Hoy en día, este impresionante complejo palaciego alberga las oficinas del presidente del país, un extraordinario conjunto de museos y majestuosas plazas públicas. Dedico la primera hora del siguiente día de mi viaje a visitar el interior y comienzo con los Kaiserappartements, o apartamentos imperiales, que deslumbran con su opulencia iluminada con candelabros de cristal. Independientemente de su función como la sede del gobierno y centro administrativo, el palacio de Hofburg era también la residencia de invierno de la familia imperial.

Es imposible estar aquí sin que vengan a la mente el emperador Francisco José y su emperatriz. Para adentrarse un poco en la historia de esta fascinante pareja, visito el Museo de Sisi, una visión más profunda de la vida de Elisabeth de Wittelsbach. Aquí, numerosos objetos personales que alguna vez le pertenecieron, se utilizan para ayudar a ilustrar la verdadera personalidad de la emperatriz frecuentemente incomprendida.

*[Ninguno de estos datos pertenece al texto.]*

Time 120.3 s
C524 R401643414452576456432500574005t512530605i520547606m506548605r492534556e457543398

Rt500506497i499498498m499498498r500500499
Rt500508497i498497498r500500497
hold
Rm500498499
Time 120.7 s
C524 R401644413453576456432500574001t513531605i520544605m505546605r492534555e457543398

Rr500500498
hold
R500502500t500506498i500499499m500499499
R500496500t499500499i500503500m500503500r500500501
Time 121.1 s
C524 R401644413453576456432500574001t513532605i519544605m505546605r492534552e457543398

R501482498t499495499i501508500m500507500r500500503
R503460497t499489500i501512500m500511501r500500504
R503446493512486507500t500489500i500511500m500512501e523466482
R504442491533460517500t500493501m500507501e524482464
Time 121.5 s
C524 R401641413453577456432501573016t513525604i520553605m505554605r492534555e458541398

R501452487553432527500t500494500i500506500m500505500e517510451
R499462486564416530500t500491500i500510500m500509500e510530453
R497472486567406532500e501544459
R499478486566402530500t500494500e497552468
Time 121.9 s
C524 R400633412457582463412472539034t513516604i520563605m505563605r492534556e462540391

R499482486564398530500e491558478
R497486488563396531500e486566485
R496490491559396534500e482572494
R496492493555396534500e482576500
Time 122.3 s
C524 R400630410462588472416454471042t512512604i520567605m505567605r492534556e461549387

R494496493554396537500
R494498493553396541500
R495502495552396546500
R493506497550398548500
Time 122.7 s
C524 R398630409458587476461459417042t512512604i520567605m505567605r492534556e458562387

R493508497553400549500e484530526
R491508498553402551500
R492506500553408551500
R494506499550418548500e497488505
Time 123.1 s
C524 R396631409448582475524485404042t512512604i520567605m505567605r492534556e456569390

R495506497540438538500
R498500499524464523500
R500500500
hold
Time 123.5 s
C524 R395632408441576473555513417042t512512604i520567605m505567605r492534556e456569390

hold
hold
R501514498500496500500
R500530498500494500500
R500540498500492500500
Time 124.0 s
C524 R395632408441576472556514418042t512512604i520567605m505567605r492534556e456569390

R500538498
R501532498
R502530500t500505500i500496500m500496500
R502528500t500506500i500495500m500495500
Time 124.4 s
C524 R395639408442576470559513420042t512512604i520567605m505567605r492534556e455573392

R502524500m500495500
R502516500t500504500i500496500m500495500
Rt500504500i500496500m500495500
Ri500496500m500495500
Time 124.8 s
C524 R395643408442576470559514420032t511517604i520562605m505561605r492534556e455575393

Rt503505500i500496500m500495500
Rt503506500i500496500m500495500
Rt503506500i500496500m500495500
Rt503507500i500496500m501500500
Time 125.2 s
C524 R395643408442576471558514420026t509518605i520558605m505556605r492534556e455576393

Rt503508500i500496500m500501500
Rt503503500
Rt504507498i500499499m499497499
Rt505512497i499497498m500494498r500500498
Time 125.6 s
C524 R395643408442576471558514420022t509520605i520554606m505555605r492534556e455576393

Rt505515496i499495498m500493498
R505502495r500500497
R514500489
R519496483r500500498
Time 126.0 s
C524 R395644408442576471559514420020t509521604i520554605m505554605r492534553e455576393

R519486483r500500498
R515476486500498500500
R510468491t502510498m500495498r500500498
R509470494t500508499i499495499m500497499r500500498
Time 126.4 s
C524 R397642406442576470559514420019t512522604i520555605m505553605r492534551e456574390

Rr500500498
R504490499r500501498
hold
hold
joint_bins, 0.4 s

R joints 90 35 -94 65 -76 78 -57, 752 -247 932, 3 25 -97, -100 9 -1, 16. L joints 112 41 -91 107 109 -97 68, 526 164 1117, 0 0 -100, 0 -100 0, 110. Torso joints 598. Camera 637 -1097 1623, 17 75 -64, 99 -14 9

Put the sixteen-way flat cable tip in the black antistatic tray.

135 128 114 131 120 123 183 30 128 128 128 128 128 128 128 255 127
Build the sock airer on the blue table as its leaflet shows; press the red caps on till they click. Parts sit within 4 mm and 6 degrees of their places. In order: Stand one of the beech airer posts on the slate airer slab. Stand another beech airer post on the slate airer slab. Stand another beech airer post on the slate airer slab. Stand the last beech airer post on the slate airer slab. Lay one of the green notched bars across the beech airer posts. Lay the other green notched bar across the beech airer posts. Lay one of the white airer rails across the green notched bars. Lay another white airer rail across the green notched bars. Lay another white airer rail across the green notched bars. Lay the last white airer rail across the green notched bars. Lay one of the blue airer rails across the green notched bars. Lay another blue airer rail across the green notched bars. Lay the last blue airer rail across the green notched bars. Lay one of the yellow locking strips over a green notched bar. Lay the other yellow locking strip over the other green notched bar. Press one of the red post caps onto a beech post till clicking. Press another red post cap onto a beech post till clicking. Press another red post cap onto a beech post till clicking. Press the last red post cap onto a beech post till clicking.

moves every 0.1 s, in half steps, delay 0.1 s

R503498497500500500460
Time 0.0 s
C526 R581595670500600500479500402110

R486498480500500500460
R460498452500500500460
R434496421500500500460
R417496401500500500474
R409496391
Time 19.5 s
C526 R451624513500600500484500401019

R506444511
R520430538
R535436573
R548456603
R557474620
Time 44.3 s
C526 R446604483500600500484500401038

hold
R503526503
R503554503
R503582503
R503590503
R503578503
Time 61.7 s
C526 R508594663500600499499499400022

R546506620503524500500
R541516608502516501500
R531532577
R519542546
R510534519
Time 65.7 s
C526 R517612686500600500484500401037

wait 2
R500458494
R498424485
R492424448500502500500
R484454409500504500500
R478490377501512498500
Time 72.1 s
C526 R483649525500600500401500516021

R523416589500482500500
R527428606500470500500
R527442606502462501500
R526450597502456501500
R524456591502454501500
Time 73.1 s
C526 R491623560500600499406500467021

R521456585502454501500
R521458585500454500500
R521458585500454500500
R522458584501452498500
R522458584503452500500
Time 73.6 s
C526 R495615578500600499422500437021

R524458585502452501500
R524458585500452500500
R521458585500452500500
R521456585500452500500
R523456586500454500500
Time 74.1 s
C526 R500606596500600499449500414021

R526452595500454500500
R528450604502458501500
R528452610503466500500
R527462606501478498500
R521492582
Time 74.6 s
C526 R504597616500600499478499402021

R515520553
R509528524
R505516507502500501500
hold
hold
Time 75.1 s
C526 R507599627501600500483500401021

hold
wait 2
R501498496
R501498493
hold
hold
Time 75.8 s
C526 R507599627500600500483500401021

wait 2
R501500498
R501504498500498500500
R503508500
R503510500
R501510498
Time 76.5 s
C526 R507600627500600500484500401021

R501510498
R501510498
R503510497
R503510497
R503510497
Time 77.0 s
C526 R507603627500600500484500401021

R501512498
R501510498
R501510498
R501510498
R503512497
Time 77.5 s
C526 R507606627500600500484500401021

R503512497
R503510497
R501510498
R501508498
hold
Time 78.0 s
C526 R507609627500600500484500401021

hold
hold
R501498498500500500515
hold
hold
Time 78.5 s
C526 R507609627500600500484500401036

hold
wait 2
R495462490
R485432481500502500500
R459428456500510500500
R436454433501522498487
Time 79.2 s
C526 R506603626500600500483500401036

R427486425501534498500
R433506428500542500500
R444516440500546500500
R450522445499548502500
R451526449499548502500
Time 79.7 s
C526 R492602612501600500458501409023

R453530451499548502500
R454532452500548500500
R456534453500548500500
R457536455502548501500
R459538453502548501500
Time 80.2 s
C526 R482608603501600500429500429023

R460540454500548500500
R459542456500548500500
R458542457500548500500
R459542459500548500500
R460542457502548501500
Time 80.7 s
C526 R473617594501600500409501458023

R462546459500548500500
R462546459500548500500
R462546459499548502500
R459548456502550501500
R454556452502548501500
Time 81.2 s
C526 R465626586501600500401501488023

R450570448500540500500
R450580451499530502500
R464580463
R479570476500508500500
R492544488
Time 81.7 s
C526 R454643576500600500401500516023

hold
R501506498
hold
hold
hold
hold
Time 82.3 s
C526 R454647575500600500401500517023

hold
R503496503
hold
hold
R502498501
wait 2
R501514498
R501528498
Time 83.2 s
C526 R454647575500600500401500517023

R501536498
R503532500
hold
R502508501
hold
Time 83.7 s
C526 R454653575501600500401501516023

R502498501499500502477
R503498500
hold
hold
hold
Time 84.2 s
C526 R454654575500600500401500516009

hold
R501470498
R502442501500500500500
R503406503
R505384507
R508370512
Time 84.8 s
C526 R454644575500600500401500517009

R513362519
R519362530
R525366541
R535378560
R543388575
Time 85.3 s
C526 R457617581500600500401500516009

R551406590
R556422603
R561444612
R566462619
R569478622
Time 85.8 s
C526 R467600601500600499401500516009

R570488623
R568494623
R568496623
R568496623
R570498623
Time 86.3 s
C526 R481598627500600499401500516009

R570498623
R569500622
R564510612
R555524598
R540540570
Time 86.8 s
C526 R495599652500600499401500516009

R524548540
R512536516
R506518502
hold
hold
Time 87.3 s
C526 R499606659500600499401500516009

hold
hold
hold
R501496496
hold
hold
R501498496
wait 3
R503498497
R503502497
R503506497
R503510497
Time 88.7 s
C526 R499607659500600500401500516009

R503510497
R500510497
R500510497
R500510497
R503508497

No menos importante, es la Silberkammer, una exposición de vajilla y cubertería pertenecientes a la familia imperial, una coleción única de importancia cultural e histórica, que comprende objetos y utensilios necesarios para el uso doméstico y la organización de la corte. Hoy en día, el Museo de la Colección de Plata exhibe alrededor de 7 mil objetos, que permiten a los visitantes imaginar los magníficos banquetes y ceremonias que debieron llevarse a cabo en los tiempos de su máximo esplendor.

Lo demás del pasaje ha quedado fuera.